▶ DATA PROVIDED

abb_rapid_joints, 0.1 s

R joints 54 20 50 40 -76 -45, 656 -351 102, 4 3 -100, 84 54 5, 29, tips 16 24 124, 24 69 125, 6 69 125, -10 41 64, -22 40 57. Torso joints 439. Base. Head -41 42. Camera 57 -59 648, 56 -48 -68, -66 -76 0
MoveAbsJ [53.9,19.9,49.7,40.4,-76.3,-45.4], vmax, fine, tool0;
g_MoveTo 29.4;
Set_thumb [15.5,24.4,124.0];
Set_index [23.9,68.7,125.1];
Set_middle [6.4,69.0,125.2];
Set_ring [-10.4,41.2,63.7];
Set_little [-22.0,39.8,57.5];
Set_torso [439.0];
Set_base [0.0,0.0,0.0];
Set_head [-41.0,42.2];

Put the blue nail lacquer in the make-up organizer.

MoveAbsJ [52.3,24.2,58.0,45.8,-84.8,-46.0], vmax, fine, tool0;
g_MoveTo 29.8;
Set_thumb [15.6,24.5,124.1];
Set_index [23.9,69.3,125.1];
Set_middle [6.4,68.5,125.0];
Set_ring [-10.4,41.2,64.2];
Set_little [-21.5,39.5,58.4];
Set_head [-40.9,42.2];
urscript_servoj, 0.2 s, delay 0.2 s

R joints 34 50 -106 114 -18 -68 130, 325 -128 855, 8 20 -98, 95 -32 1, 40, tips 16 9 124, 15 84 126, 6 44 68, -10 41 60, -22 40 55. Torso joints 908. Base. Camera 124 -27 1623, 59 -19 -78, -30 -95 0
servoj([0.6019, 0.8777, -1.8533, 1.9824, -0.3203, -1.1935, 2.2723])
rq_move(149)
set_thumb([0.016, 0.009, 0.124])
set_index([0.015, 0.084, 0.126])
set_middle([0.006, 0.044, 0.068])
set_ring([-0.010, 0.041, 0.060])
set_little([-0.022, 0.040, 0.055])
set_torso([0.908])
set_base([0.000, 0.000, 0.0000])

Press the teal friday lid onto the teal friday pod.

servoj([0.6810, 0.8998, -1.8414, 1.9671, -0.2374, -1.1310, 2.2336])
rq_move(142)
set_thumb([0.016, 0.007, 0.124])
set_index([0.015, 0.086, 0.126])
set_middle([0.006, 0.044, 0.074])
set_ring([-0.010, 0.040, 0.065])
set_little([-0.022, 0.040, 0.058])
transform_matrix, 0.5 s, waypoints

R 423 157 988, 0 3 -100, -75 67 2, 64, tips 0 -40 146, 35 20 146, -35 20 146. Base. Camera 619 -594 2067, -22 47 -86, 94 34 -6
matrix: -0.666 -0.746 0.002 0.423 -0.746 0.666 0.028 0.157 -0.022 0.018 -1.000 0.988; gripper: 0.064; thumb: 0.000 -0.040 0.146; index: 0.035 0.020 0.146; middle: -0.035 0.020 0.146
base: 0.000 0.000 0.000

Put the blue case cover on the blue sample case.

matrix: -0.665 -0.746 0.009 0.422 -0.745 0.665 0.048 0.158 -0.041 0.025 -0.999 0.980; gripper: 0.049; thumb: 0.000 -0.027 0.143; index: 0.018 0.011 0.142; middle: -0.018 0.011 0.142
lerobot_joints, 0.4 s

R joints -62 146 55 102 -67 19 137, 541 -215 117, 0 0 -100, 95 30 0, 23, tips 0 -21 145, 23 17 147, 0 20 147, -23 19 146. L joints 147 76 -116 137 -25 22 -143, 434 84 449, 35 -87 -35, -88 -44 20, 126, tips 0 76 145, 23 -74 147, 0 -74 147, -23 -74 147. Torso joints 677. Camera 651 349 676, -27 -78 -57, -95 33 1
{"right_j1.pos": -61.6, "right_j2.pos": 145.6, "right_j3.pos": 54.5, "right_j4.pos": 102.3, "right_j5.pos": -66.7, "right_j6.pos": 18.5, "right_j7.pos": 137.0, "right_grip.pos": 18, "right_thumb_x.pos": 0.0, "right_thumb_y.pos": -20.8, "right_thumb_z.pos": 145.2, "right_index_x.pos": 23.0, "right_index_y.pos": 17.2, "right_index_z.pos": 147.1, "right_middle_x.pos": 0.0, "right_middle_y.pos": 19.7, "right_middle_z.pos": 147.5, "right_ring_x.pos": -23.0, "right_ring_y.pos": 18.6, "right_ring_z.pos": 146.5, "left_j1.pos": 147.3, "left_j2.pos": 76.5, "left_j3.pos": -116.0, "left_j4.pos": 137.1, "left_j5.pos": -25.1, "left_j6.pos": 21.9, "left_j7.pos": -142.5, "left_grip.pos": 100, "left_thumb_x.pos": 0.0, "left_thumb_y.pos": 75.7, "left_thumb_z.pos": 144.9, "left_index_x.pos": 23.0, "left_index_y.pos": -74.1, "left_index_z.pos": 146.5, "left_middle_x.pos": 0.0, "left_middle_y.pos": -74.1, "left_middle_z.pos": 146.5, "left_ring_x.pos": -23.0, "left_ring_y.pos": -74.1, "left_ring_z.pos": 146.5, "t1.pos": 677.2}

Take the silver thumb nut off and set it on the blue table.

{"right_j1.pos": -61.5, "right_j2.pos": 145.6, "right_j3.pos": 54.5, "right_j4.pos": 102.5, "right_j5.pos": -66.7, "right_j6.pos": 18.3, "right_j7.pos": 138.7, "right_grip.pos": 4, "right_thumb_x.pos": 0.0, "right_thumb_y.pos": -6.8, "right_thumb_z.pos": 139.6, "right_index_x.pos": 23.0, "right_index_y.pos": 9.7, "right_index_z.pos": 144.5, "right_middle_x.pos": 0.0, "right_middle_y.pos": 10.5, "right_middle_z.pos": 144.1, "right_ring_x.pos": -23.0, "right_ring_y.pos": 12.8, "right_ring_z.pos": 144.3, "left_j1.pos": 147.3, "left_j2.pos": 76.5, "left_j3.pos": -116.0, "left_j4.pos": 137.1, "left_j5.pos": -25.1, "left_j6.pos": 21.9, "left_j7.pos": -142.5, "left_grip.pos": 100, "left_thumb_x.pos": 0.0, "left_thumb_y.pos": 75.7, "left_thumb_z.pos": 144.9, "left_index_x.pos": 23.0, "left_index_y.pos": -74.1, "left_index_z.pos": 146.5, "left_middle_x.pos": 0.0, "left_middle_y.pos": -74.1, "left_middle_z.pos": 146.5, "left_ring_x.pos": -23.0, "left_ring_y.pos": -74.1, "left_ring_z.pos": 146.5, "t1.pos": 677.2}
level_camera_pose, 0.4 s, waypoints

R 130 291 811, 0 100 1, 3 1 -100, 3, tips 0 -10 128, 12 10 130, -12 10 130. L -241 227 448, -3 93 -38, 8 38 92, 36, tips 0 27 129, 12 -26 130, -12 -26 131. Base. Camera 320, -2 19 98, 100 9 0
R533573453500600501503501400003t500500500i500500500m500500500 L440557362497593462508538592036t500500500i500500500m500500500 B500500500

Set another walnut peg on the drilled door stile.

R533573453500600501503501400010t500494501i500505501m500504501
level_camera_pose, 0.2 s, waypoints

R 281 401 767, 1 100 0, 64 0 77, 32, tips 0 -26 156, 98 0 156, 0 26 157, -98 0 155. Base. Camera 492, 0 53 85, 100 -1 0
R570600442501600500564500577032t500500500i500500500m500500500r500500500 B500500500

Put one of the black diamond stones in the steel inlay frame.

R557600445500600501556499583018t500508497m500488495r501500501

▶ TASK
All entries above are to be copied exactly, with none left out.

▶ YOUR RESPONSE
abb_rapid_joints, 0.1 s

R joints 54 20 50 40 -76 -45, 656 -351 102, 4 3 -100, 84 54 5, 29, tips 16 24 124, 24 69 125, 6 69 125, -10 41 64, -22 40 57. Torso joints 439. Base. Head -41 42. Camera 57 -59 648, 56 -48 -68, -66 -76 0
MoveAbsJ [53.9,19.9,49.7,40.4,-76.3,-45.4], vmax, fine, tool0;
g_MoveTo 29.4;
Set_thumb [15.5,24.4,124.0];
Set_index [23.9,68.7,125.1];
Set_middle [6.4,69.0,125.2];
Set_ring [-10.4,41.2,63.7];
Set_little [-22.0,39.8,57.5];
Set_torso [439.0];
Set_base [0.0,0.0,0.0];
Set_head [-41.0,42.2];

Put the blue nail lacquer in the make-up organizer.

MoveAbsJ [52.3,24.2,58.0,45.8,-84.8,-46.0], vmax, fine, tool0;
g_MoveTo 29.8;
Set_thumb [15.6,24.5,124.1];
Set_index [23.9,69.3,125.1];
Set_middle [6.4,68.5,125.0];
Set_ring [-10.4,41.2,64.2];
Set_little [-21.5,39.5,58.4];
Set_head [-40.9,42.2];
urscript_servoj, 0.2 s, delay 0.2 s

R joints 34 50 -106 114 -18 -68 130, 325 -128 855, 8 20 -98, 95 -32 1, 40, tips 16 9 124, 15 84 126, 6 44 68, -10 41 60, -22 40 55. Torso joints 908. Base. Camera 124 -27 1623, 59 -19 -78, -30 -95 0
servoj([0.6019, 0.8777, -1.8533, 1.9824, -0.3203, -1.1935, 2.2723])
rq_move(149)
set_thumb([0.016, 0.009, 0.124])
set_index([0.015, 0.084, 0.126])
set_middle([0.006, 0.044, 0.068])
set_ring([-0.010, 0.041, 0.060])
set_little([-0.022, 0.040, 0.055])
set_torso([0.908])
set_base([0.000, 0.000, 0.0000])

Press the teal friday lid onto the teal friday pod.

servoj([0.6810, 0.8998, -1.8414, 1.9671, -0.2374, -1.1310, 2.2336])
rq_move(142)
set_thumb([0.016, 0.007, 0.124])
set_index([0.015, 0.086, 0.126])
set_middle([0.006, 0.044, 0.074])
set_ring([-0.010, 0.040, 0.065])
set_little([-0.022, 0.040, 0.058])
transform_matrix, 0.5 s, waypoints

R 423 157 988, 0 3 -100, -75 67 2, 64, tips 0 -40 146, 35 20 146, -35 20 146. Base. Camera 619 -594 2067, -22 47 -86, 94 34 -6
matrix: -0.666 -0.746 0.002 0.423 -0.746 0.666 0.028 0.157 -0.022 0.018 -1.000 0.988; gripper: 0.064; thumb: 0.000 -0.040 0.146; index: 0.035 0.020 0.146; middle: -0.035 0.020 0.146
base: 0.000 0.000 0.000

Put the blue case cover on the blue sample case.

matrix: -0.665 -0.746 0.009 0.422 -0.745 0.665 0.048 0.158 -0.041 0.025 -0.999 0.980; gripper: 0.049; thumb: 0.000 -0.027 0.143; index: 0.018 0.011 0.142; middle: -0.018 0.011 0.142
lerobot_joints, 0.4 s

R joints -62 146 55 102 -67 19 137, 541 -215 117, 0 0 -100, 95 30 0, 23, tips 0 -21 145, 23 17 147, 0 20 147, -23 19 146. L joints 147 76 -116 137 -25 22 -143, 434 84 449, 35 -87 -35, -88 -44 20, 126, tips 0 76 145, 23 -74 147, 0 -74 147, -23 -74 147. Torso joints 677. Camera 651 349 676, -27 -78 -57, -95 33 1
{"right_j1.pos": -61.6, "right_j2.pos": 145.6, "right_j3.pos": 54.5, "right_j4.pos": 102.3, "right_j5.pos": -66.7, "right_j6.pos": 18.5, "right_j7.pos": 137.0, "right_grip.pos": 18, "right_thumb_x.pos": 0.0, "right_thumb_y.pos": -20.8, "right_thumb_z.pos": 145.2, "right_index_x.pos": 23.0, "right_index_y.pos": 17.2, "right_index_z.pos": 147.1, "right_middle_x.pos": 0.0, "right_middle_y.pos": 19.7, "right_middle_z.pos": 147.5, "right_ring_x.pos": -23.0, "right_ring_y.pos": 18.6, "right_ring_z.pos": 146.5, "left_j1.pos": 147.3, "left_j2.pos": 76.5, "left_j3.pos": -116.0, "left_j4.pos": 137.1, "left_j5.pos": -25.1, "left_j6.pos": 21.9, "left_j7.pos": -142.5, "left_grip.pos": 100, "left_thumb_x.pos": 0.0, "left_thumb_y.pos": 75.7, "left_thumb_z.pos": 144.9, "left_index_x.pos": 23.0, "left_index_y.pos": -74.1, "left_index_z.pos": 146.5, "left_middle_x.pos": 0.0, "left_middle_y.pos": -74.1, "left_middle_z.pos": 146.5, "left_ring_x.pos": -23.0, "left_ring_y.pos": -74.1, "left_ring_z.pos": 146.5, "t1.pos": 677.2}

Take the silver thumb nut off and set it on the blue table.

{"right_j1.pos": -61.5, "right_j2.pos": 145.6, "right_j3.pos": 54.5, "right_j4.pos": 102.5, "right_j5.pos": -66.7, "right_j6.pos": 18.3, "right_j7.pos": 138.7, "right_grip.pos": 4, "right_thumb_x.pos": 0.0, "right_thumb_y.pos": -6.8, "right_thumb_z.pos": 139.6, "right_index_x.pos": 23.0, "right_index_y.pos": 9.7, "right_index_z.pos": 144.5, "right_middle_x.pos": 0.0, "right_middle_y.pos": 10.5, "right_middle_z.pos": 144.1, "right_ring_x.pos": -23.0, "right_ring_y.pos": 12.8, "right_ring_z.pos": 144.3, "left_j1.pos": 147.3, "left_j2.pos": 76.5, "left_j3.pos": -116.0, "left_j4.pos": 137.1, "left_j5.pos": -25.1, "left_j6.pos": 21.9, "left_j7.pos": -142.5, "left_grip.pos": 100, "left_thumb_x.pos": 0.0, "left_thumb_y.pos": 75.7, "left_thumb_z.pos": 144.9, "left_index_x.pos": 23.0, "left_index_y.pos": -74.1, "left_index_z.pos": 146.5, "left_middle_x.pos": 0.0, "left_middle_y.pos": -74.1, "left_middle_z.pos": 146.5, "left_ring_x.pos": -23.0, "left_ring_y.pos": -74.1, "left_ring_z.pos": 146.5, "t1.pos": 677.2}
level_camera_pose, 0.4 s, waypoints

R 130 291 811, 0 100 1, 3 1 -100, 3, tips 0 -10 128, 12 10 130, -12 10 130. L -241 227 448, -3 93 -38, 8 38 92, 36, tips 0 27 129, 12 -26 130, -12 -26 131. Base. Camera 320, -2 19 98, 100 9 0
R533573453500600501503501400003t500500500i500500500m500500500 L440557362497593462508538592036t500500500i500500500m500500500 B500500500

Set another walnut peg on the drilled door stile.

R533573453500600501503501400010t500494501i500505501m500504501
level_camera_pose, 0.2 s, waypoints

R 281 401 767, 1 100 0, 64 0 77, 32, tips 0 -26 156, 98 0 156, 0 26 157, -98 0 155. Base. Camera 492, 0 53 85, 100 -1 0
R570600442501600500564500577032t500500500i500500500m500500500r500500500 B500500500

Put one of the black diamond stones in the steel inlay frame.

R557600445500600501556499583018t500508497m500488495r501500501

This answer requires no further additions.